[ISN] BlackBerry ban for French cabinet

From: InfoSec News (alerts@private)
Date: Tue Jun 19 2007 - 22:11:51 PDT


http://www.ft.com/cms/s/dde45086-1e97-11dc-bc22-000b5df10621.html

By Mark Solomons in Paris
June 19 2007 

Members of the new French cabinet have been told to stop using their 
BlackBerries because of fears that the US could intercept state secrets.

The SGDN, which is responsible for national security, has banned the use 
of the personal data assistants by anyone in the presidents or prime 
ministers offices on the basis of a very real risk of interception by 
third parties.

The ban has been prompted by SGDN concerns that the BlackBerry system is 
based on servers located in the US and the UK, and that highly sensitive 
strategic information being passed between French ministers could fall 
into foreign hands.

A confidential study carried out two years ago by Alain Juillet, the 
civil servant in charge of economic intelligence, found that the 
BlackBerry posed a data security problem.

Mr Juillet noted that US bankers would prove their bona fides in 
meetings by first placing their BlackBerries on the table and removing 
the batteries.

Although the foreign ministry is thought to have long taken heed of an 
earlier ban on the use of BlackBerries, members of other government 
departments are said to have been still secretly using the devices.

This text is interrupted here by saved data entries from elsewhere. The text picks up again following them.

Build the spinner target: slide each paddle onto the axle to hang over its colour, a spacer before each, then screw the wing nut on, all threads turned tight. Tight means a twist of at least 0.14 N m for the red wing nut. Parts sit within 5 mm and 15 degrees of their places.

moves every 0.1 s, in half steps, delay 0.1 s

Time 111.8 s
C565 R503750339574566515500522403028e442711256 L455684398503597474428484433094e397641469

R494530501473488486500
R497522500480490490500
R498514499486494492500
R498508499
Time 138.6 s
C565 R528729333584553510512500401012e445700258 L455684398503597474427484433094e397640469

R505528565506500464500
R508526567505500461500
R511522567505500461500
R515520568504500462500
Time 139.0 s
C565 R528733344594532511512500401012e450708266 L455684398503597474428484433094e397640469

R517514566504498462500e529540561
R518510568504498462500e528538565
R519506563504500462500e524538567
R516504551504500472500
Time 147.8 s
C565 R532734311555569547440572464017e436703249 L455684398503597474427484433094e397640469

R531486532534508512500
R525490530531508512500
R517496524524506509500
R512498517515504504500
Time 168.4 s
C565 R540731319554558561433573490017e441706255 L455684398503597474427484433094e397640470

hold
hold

President Nicolas Sarkozy is often seen with a mobile phone clamped to 
his ear and was engrossed in calls for much of his election day victory 
parade in Paris.

But Mr Sarkozy and his cabinet colleagues face limits on their embrace 
of the digital age. Ministers have complained that the SGDN went ahead 
with the ban but has still to provide advice on alternative options. 
They dont seem to operate in the same time frame as us, complained one.

The BlackBerry has become the favoured communications accessory of 
bankers, journalists and others, but the government is following an 
example set by the French private sector. Total, the oil company, has 
never allowed its staff to use the BlackBerry, also for security reasons 
according to the company. There are plenty of other perfectly good PDAs, 
Total said.

Le Monde, which first reported the ban on Tuesday, said officials feared 
messages could be intercepted by US agencies such as the National 
Security Agency because they ran through servers in the US and Britain.

It quoted Alain Juillet, an official in charge of economic intelligence 
issues as saying that the Blackberry poses a problem of data security.